Vampires, an infamous serial killer, and a masked psycho—it’s a trio of movies for the homo horror movies page!

SLAY (2024)

Slay could easily have been titled In Drag Til Dawn. This queer vampire flick is somewhat of a love letter to From Dusk Til Dawn, even referencing the film in its meta banter. I was expecting a cheesy, low budget, campy drag queen movie that looked like it was shot on video, but this is a genuine vampire flick despite budget constraints. For instance, there’s some CGI blood during gun fights, and even a scene poking fun at how the film couldn’t afford to show us all the action—very clever, but not even an apology that’s needed, because it’s clear a load of talent and creativity went into this one. I’ve yet to see a Tubi original come to physical media, but I hope Slay does so I can add it to my gay horror collection.

Before I even begin discussing the movie, I have to confess that I only know it stars several RuPaul’s Drag Race contestants because the friends we watched it with watch the show…Ink Master and Top Chef are more my and the hubby’s speed. I don’t know where the queens in this cast placed in Ru’s competition, but they all do a great job in this movie.

They arrive at a bar full of rednecks/hillbillies in the middle of nowhere. Turns out there was a mix up in the booking, but the owner lets them perform anyway. They aren’t welcomed at first…and neither are the vampires that show up. Awesome.

A freaky master vampire’s first bite starts a chain reaction of bar patrons turning vamp. Now it’s up to the queens and rednecks to band together to fight off the fangs.

This is such a great flick to watch with a group on movie night. The vampire action is a blast, and the cast is absolutely lovable. And of course there’s a mild message of acceptance and tolerance, intertwined with the idea of becoming a vampire.

The look of those who become vampires is good enough to distinguish them from the mortals (although their red eyes are CGI), but the vampire who absolutely delivers as far as performances go is this dude.

He plays a vampire like nobody’s business, and he gets an intense scene in a vent. Eek!

I will say that at 98 minutes long, the film—um—drags a bit in the middle, but once it picks back up for the final act, it’s party time. I was also impressed that the filmmakers were able to secure the rights for the drag queens to perform to Cardi B’s “WAP”.

As for the comedy, I felt that it was the straight cis characters that got most of the funny lines. I can’t believe I have to give more credit to hillbillies than homos in a queer horror movie, but unfortunately, the queens are predominantly relegated to the usual tired, cliché drag queen humor. I can’t even count the amount of times the sexual innuendo of “suck” is used for jokes in which queens are referencing the vampires. This has long been the type of humor associated with and expected from drag queens, but it is just way too obvious and simple for my taste—it’s the kind of shtick that has been used to pander to drag show audiences, mostly straight, for decades.


Like Fright Night and Disturbia, this is a movie about a teenage boy who realizes there’s a monster living next door.
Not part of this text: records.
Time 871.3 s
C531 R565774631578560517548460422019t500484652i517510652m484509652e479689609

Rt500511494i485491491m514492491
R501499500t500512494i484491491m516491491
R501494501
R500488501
In this case, it’s John Wayne Gacy.

There was no need to use Gacy as the threat next door in this derivative film, because it easily could have just been about a teen boy who realizes his neighbor is a gay serial killer. Sadly, Gacy’s name is a money maker, plus, using a notorious real life gay serial killer as the subject helps avoid backlash from making a movie about a fictional gay serial killer who picks up and kills tricks.

That is what might disappoint those who are tantalized by the graphic details of killers such as Gacy. This film does not exploit the truth at all. The most we see is Gacy handcuffing, chocking, and stabbing victims, and even that is pretty tame. There is no suggestion of the horrific sexual assaults he committed on his victims.

While this is a predictable flick, what is notable is that it speaks to the idea that young people are never believed. The main kid is afraid to tell any adults what he witnessed through his bedroom window, and when he tells his parents, they make him out to look like the problem. Also highlighted is the idea that we refuse to accept the horror that can be perpetrated by the upstanding neighbor next door. Gacy is a beloved member of the community, dresses as Pogo the clown at kids’ parties, and even works for the Democratic Party…because, you know, democrats are never criminals!

The film could have been so much more than it is if it had written the lead teenage boy as gay or questioning—there’s so much that could have been explored about the fears and conflicts about coming out when you realize the boy-loving man next door is a monster. I’d say the most exciting parts of this fictional horror movie based on reality include the main kid sneaking into Gacy’s crawlspace to take photos of the dead bodies and Gacy making his way into the kid’s house to abduct him…while he’s showering. Eek!


A gay slasher gets a gay Christmas slasher sequel. Yay!

I have to admit, I didn’t find the first film compelling enough to warrant a sequel, and the main character Riley, played by the writer/director of both movies, comes across as totally unlikable and self-centered in the second film.

This time around, Riley gathers a new set of friends together (since the first ones are all dead) to go to a cabin in the woods for Christmas. He’s trying to avoid an aggressive reporter, played by Elm Street 2‘s Mark Patton.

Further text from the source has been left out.